Claude listened to the story with his usual air of contempt for women. Suddenly, however, as the gentleman rose and went out after whispering in her ear, Irma Becot, after watching him disappear, bounded from her seat with the impulsiveness of a school girl, in order to join Fagerolles, beside whom she made herself quite at home, giving him a smacking kiss, and drinking out of his glass. And she smiled at the others in a very engaging manner, for she was partial to artists, and regretted that they were generally so miserably poor. As Jory was smoking, she took his cigarette out of his mouth and set it in her own, but without pausing in her chatter, which suggested that of a saucy magpie.
‘You are all painters, aren’t you? How amusing! But why do those three look as if they were sulking. Just laugh a bit, or I shall make you, you’ll see!’
As a matter of fact, Sandoz, Claude, and Mahoudeau, quite taken aback, were watching her most gravely. She herself remained listening, and, on hearing her companion come back, she hastily gave Fagerolles an appointment for the morrow. Then, after replacing the cigarette between Jory’s lips, she strode off with her arms raised, and making a very comical grimace; in such wise that when the gentleman reappeared, looking sedate and somewhat pale, he found her in her former seat, still looking at the same engraving in the newspaper. The whole scene had been acted so quickly, and with such jaunty drollery, that the two sergeants who sat nearby, good-natured fellows both of them, almost died of laughter as they shuffled their cards afresh.
In fact, Irma had taken them all by storm. Sandoz declared that her name of Becot was very well suited for a novel; Claude asked whether she would consent to pose for a sketch; while Mahoudeau already pictured her as a Paris gamin, a statuette that would be sure to sell. She soon went off, however, and behind the gentleman’s back she wafted kisses to the whole party, a shower of kisses which quite upset the impressionable Jory.

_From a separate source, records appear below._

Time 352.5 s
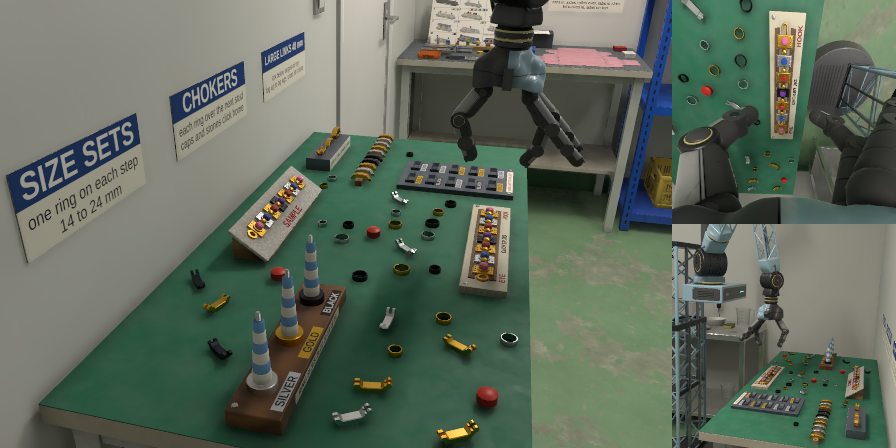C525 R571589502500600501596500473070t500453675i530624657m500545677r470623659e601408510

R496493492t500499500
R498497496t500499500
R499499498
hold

It was five o’clock, and the band ordered some more beer. Some of the usual customers had taken possession of the adjacent tables, and these philistines cast sidelong glances at the artists’ corner, glances in which contempt was curiously mingled with a kind of uneasy deference. The artists were indeed well known; a legend was becoming current respecting them. They themselves were now talking on common-place subjects: about the heat, the difficulty of finding room in the omnibus to the Odeon, and the discovery of a wine-shop where real meat was obtainable. One of them wanted to start a discussion about a number of idiotic pictures that had lately been hung in the Luxembourg Museum; but there was only one opinion on the subject, that the pictures were not worth their frames.